Chernobyl Diaries review: All Aboard the Idiot Train


Or How I Learned to Stop Worrying and Love Radiation

You take your beautiful girlfriend and another friend of yours on a tour of Europe. Mid-trip, you stop in Kiev, Ukraine to visit your brother Paul. You don’t intend to stay long; just enough time to meet up, have a good time, and be on your way to Moscow, where you plan on proposing to your girlfriend. Everything’s set. The ring’s in your coat pocket, and when you show it to Paul he’s genuinely excited for you. The time you spent in Europe could not have been better, and everything seems to be going right for once… But then Paul, being the risk-taking older brother he is, decides to screw everything up the very morning you’re supposed to leave as a way of saying goodbye.

Chris (played by Jessie McCartney in the only notable performance of the entire movie) has this problem. His brother (Jonathan Sadowski) has decided to change up Chris’ plans with a surprise – an “extreme” tour of the abandoned town Prypiat, better known as the town where the infamous Chernobyl Nuclear Disaster happened in 1986. According to the former-Special Ops tour guide, Yurii (Dimitri Diatchenko), the town has recently been deemed “safe” for such tours – provided you only stay a couple of hours and don’t take anything back with you and hide your cameras at all checkpoints. Wouldn’t want to cause any trouble, right?

The problem with this set up, and the one thing I have neglected to mention until now, is that when judging this set up, keep this in mind: everybody’s dumber than a sack of bricks. Except for Chris, but of course no one listens to him, being the younger brother and all.

I hope for his sake, Jessie can soon move on to roles that’ll actually further his career…

I’m completely serious when I say that I cannot recall one good decision made by any of the other main characters at any point during the movie. They seem attracted to making the worst decisions whenever possible. Whether it’s following their guide into the forest while he deals with very agitated (and very rabid) animals, or ignoring the ever-present Geiger counter when it tells them to stop and turn around because they’re about get cancer. Any and all sympathy for these characters disappears when you realize that they really are too dumb to live.

Thankfully (or perhaps I should say luckily), the cinematography is decent enough to keep the movie watchable. The beauty of Europe is in no way tarnished here, and it does a good enough job to give the feeling that you’re right there with the characters when they take their tour.
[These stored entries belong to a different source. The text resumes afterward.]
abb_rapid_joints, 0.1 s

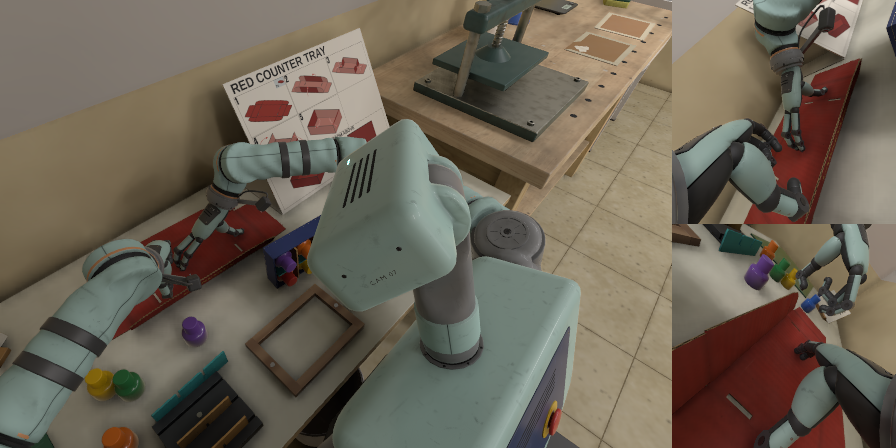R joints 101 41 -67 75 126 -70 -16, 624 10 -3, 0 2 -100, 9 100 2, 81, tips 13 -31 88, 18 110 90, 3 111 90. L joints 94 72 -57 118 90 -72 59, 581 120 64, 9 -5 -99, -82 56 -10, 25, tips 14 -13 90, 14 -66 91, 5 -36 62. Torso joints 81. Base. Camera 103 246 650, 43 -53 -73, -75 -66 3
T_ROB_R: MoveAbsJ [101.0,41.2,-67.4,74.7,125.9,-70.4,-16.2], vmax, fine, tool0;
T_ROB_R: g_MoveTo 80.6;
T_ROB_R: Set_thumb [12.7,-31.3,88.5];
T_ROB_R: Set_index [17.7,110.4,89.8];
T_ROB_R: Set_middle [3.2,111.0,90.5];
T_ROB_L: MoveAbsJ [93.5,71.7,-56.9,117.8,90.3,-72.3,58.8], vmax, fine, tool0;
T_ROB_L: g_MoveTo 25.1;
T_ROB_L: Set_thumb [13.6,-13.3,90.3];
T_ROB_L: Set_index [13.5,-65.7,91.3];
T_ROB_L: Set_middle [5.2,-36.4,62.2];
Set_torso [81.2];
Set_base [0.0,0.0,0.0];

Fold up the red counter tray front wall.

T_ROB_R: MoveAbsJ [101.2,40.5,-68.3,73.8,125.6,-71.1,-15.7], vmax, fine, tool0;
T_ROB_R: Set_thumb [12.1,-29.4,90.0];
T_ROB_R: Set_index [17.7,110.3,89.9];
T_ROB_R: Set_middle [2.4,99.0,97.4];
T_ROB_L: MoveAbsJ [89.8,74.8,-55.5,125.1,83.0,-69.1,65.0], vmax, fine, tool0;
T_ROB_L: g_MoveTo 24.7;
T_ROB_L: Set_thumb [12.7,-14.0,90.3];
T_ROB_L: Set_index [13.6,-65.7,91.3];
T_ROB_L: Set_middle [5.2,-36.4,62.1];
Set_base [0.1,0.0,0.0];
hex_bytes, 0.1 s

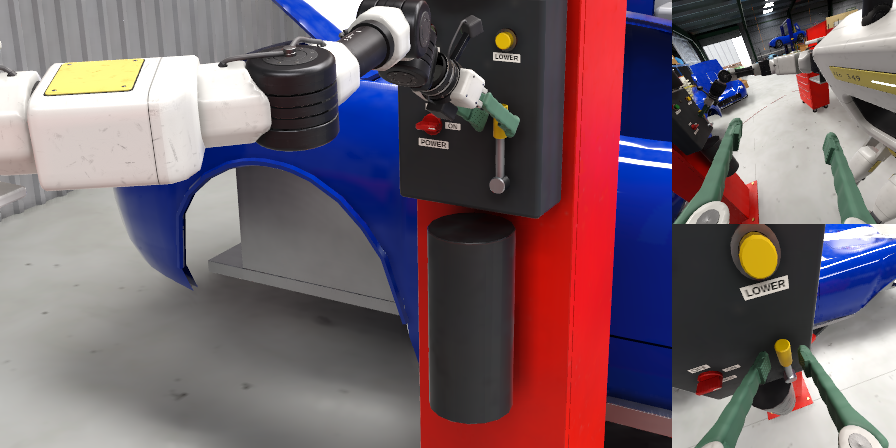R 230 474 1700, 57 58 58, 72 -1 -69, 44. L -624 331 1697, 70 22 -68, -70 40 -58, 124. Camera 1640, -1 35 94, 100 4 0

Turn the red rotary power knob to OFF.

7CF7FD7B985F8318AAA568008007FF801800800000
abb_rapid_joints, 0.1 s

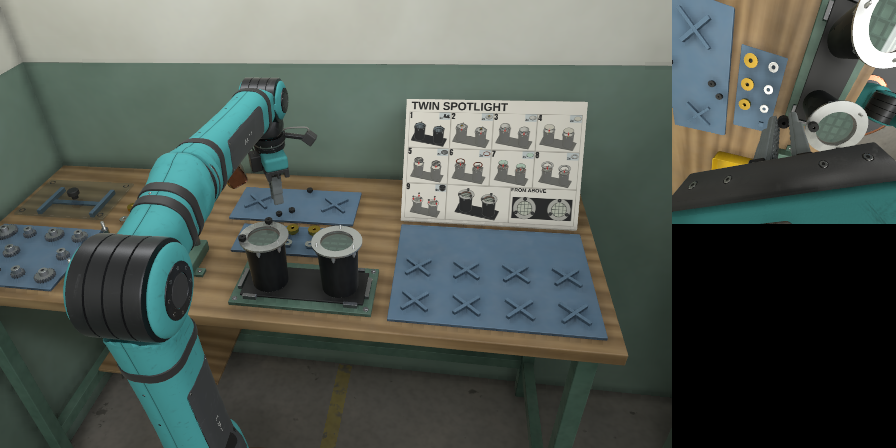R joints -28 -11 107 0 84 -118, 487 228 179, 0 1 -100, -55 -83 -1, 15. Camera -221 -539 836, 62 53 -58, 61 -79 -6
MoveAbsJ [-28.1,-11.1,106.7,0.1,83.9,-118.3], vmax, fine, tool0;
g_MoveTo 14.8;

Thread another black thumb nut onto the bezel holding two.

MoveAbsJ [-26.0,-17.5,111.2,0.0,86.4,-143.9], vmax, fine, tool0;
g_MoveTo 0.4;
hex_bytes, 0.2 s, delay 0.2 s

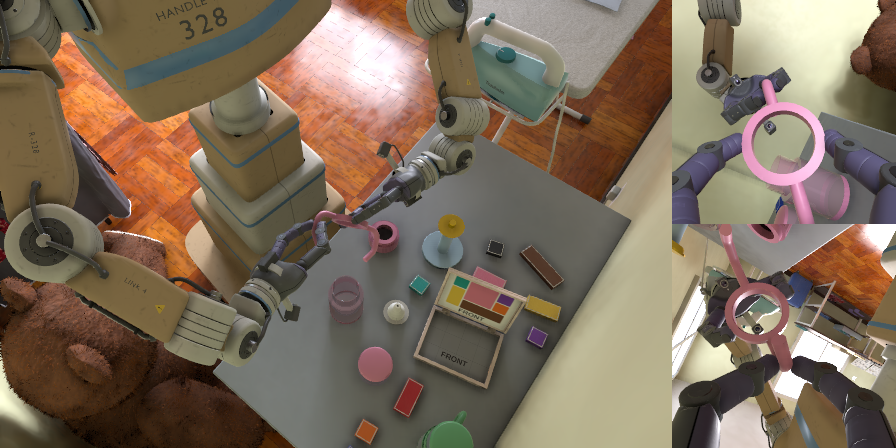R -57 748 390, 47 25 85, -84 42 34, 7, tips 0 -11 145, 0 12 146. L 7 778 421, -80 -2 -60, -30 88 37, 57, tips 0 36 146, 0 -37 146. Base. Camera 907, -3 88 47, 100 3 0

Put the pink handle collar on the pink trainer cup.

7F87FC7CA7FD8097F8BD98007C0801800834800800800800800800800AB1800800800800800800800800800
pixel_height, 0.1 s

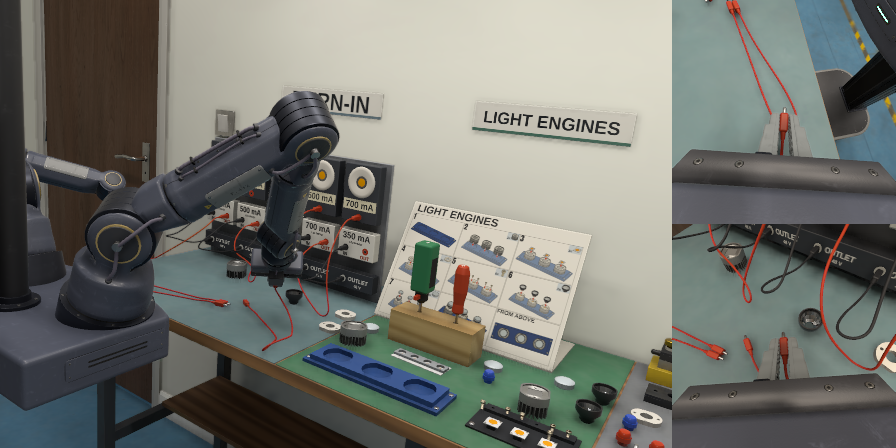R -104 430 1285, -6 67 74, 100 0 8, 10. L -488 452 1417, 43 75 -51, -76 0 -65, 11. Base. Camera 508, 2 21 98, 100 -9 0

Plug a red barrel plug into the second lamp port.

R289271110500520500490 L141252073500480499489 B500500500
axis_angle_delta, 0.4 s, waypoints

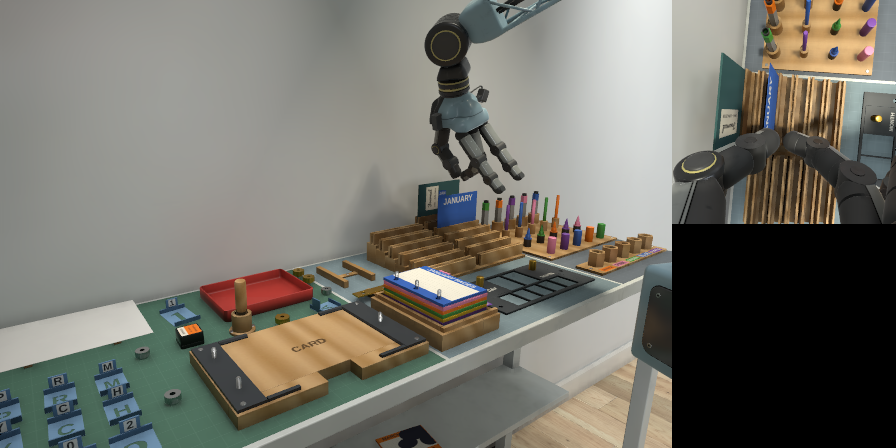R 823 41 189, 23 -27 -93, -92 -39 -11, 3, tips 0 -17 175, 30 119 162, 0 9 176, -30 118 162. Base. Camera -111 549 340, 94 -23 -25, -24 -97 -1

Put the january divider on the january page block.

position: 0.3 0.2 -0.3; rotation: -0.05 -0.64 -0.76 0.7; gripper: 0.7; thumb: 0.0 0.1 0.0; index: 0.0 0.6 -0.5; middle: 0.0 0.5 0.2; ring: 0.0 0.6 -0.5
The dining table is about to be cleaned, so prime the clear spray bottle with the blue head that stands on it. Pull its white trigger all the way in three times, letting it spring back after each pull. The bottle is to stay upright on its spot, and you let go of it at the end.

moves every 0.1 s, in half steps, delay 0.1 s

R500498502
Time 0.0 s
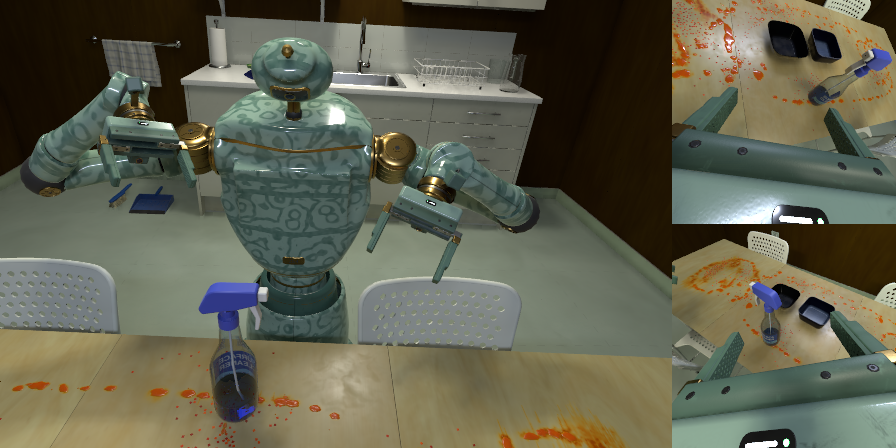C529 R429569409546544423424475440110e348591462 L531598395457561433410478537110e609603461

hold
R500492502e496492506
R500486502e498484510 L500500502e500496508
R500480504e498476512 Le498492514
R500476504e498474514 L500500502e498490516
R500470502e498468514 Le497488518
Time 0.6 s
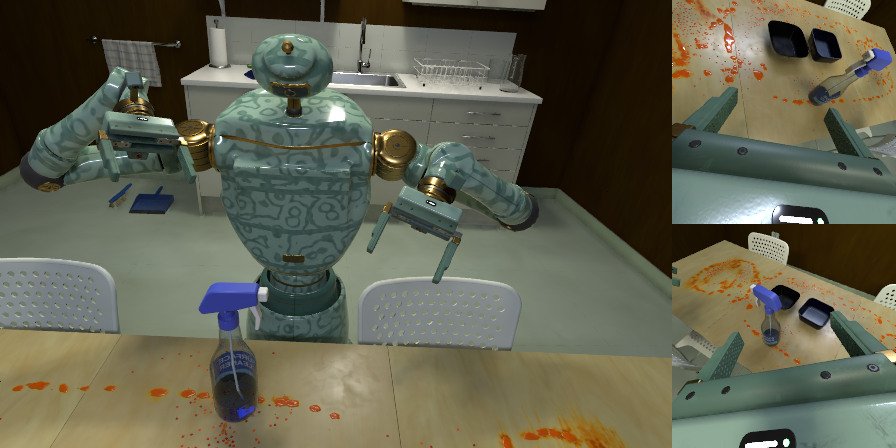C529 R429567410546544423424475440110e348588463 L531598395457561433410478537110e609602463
However, this being a horror movie and all, it feels appropriate to mention that its attempts at making the audience jump are half-hearted at most. It nails the build up of tension, but the payoff is almost always weak. So, largely, its best quality is a wash, in and of itself.

I’d love to think what the writers (including Shane Van Dyke, who has the dubious honor of both being related to Dick Van Dyke and being the director and star of Titanic II) were going for with Chernobyl Diaries was a character-driven story set amidst the horrible speculation of what may actually be going at Chernobyl, and perhaps that is why the zombies (and I use that generally) don’t matter much until late in the movie. But with characters as horrible with these, I can’t help but think like they’re meant as a parody of the typical “American tourists are idiots” stereotype, which means that this is a character-driven drama starring characters that are more or less meant to be unlikable.

Yeah, that doesn’t work. And neither does this movie.